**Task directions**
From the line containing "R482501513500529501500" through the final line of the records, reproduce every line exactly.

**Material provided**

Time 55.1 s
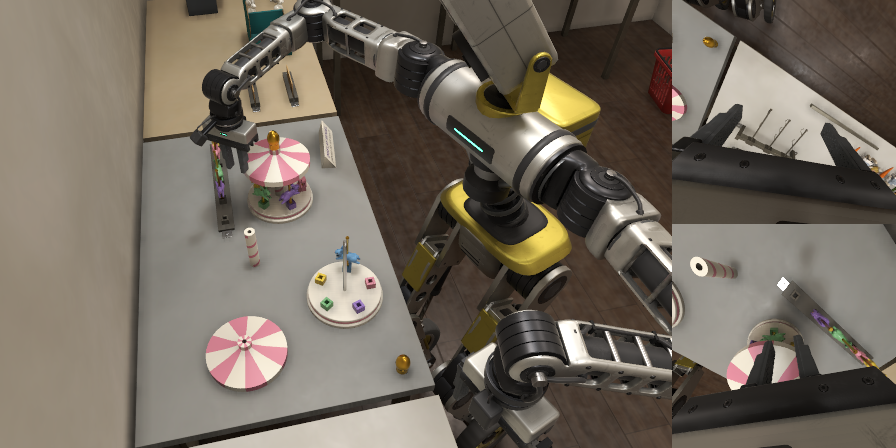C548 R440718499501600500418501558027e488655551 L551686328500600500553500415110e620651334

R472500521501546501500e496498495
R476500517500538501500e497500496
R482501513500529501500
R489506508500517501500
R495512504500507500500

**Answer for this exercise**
R482501513500529501500
R489506508500517501500
R495512504500507500500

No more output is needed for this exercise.